After spending days in a semi-comatose state, Wickizer slowly recovered and left the hospital three weeks after the hemorrhage, grateful to be alive. But soon after she returned home to her two teenage children, she found herself confronted with a different kind of catastrophe. Wickizer had had health insurance for most of her adult life: Her husband, who died in 2006, worked for the city of Norfolk, which insured their family while he was alive and for three years beyond. After his death, Wickizer worked in a series of low-wage jobs, but none provided health insurance. A minor pre-existing condition — she was taking Lexapro, a common medicine for depression — meant that her only insurance option was to be funneled into the “high-risk pool” (a type of costly insurance option that was essentially rendered obsolete by the Affordable Care Act and now figures in some of the G.O.P. plans to replace it). She would need to pay more than $800 per month for a policy with a $5,000 deductible, and her medical procedures would then be reimbursed at 80 percent. She felt she couldn’t afford that. In 2011, she decided to temporarily stop working to tend to her children, which qualified them for Medicaid; with trepidation, she left herself uninsured.
And so in early 2014, without an insurer or employer or government agency to run interference between her and the hospital, she began receiving bills: $16,000 from Sentara Norfolk (not including the scan or the E.R. doctor), $50,000 for the air ambulance. By the end of January, there was also one for $24,000 from the University of Virginia Physicians’ Group: charges for some of the doctors at the medical center. “I thought, O.K., that’s not so bad,” Wickizer recalls. A month later, a bill for $54,000 arrived from the same physicians’ group, which included further charges and late fees. Then a separate bill came just for the hospital’s charges, containing a demand for $356,884.42 but little in the way of comprehensible explanation.
In other countries, when patients recover from a terrifying brain bleed — or, for that matter, when they battle cancer, or heal from a serious accident, or face down any other life-threatening health condition — they are allowed to spend their days focusing on getting better. Only in America do medical treatment and recovery coexist with a peculiar national dread: the struggle to figure out from the mounting pile of bills what portion of the fantastical charges you actually must pay. It is the sickness that eventually afflicts most every American.
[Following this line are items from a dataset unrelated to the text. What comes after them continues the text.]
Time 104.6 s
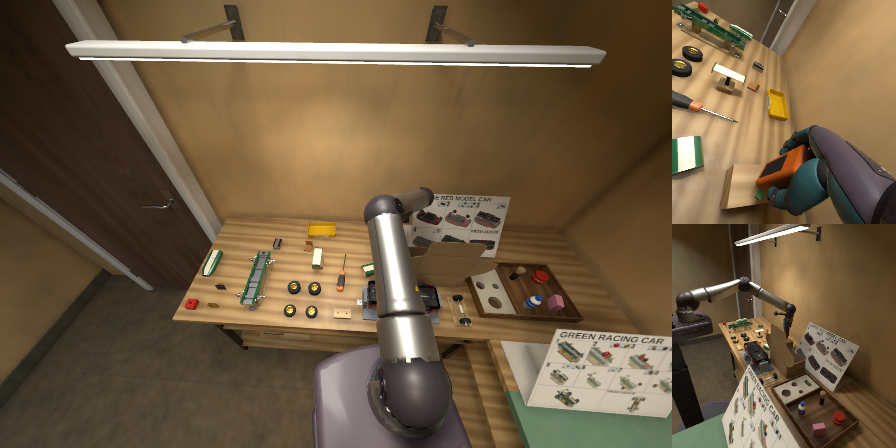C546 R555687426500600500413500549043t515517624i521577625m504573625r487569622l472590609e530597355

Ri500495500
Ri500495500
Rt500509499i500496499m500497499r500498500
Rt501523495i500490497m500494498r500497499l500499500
What’s less understood is the extent to which our current medical-billing system itself is responsible for the high prices patients are charged. There are, of course, many factors that have led to the United States’ record-breaking $3 trillion health care bill: runaway drug prices, excessive testing and sky-high charges for even the most basic medical interventions. But all of those individual price increases have been enabled — indeed, aided and abetted — by the complex system of billing and coding that underlies bills like those sent to Wickizer. That system, with its lines of alphanumeric codes and arcane medical abbreviations, has given birth to a gigantic new industry of consultants, armies of back-room experts whom medical providers and insurance companies deploy against each other in an endless war over which medical procedures were undertaken and how much to pay for them. Caught in the crossfire are Americans like Wanda Wickizer, left with huge bills and indecipherable explanations in languages they cannot possibly understand.
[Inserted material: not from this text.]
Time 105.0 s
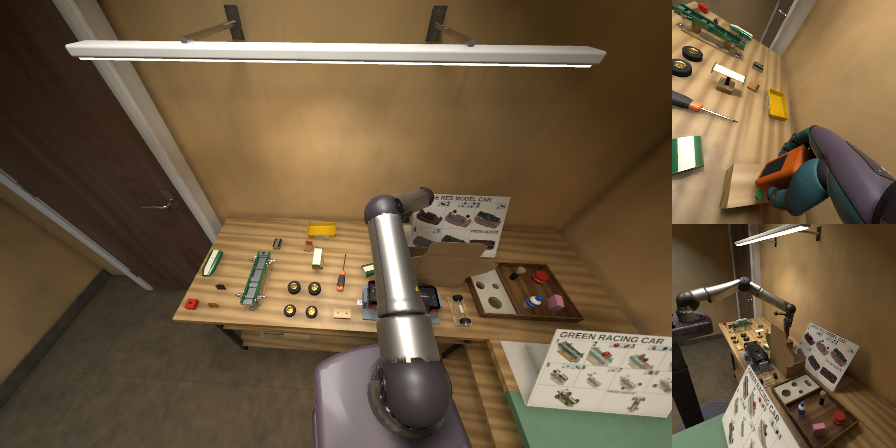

Disease-classification systems originated during an outbreak of the bubonic plague in 17th-century London — epidemiologic constructs to classify and track causes of death and prevent the spread of infections among populations that spoke different languages. In the 1890s, the French physician and statistician Jacques Bertillon further systematized death reporting by introducing the Bertillon Classification of Causes of Death, the first medical-coding system, which was adopted and modified in many countries. It became an official global effort, which was periodically revised by an international commission. During the first half of the 20th century, the number of entries naturally increased with improved understanding of science, and many countries began tabulating not just causes of deaths but also the incidence of diseases.
In the 1940s, the World Health Organization took over stewardship of Bertillon’s system and renamed it to reflect a new, broader focus: the International Statistical Classification of Diseases, Injuries and Causes of Death (ICD). The codes became an invaluable tool, a common language for epidemiologists and statisticians to track the world’s afflictions. But over the last several decades in the United States, codes gradually took on a bedrock financial function as the basis for medical billing. In 1979, the government decided to use what by then were called ICD-9 codes — which specify the patient’s diagnosis — in adjudicating Medicare and Medicaid claims, with some modifications added specifically for that purpose; the United States version was called ICD-9-CM. (The country has recently moved to a new iteration, ICD-10-CM.) For its beneficiaries, Medicare pays a fixed fee for inpatient hospitalization based primarily on the ICD-CM code, which is translated into a DRG (diagnosis-related group) code — which is the immediate basis for reimbursement.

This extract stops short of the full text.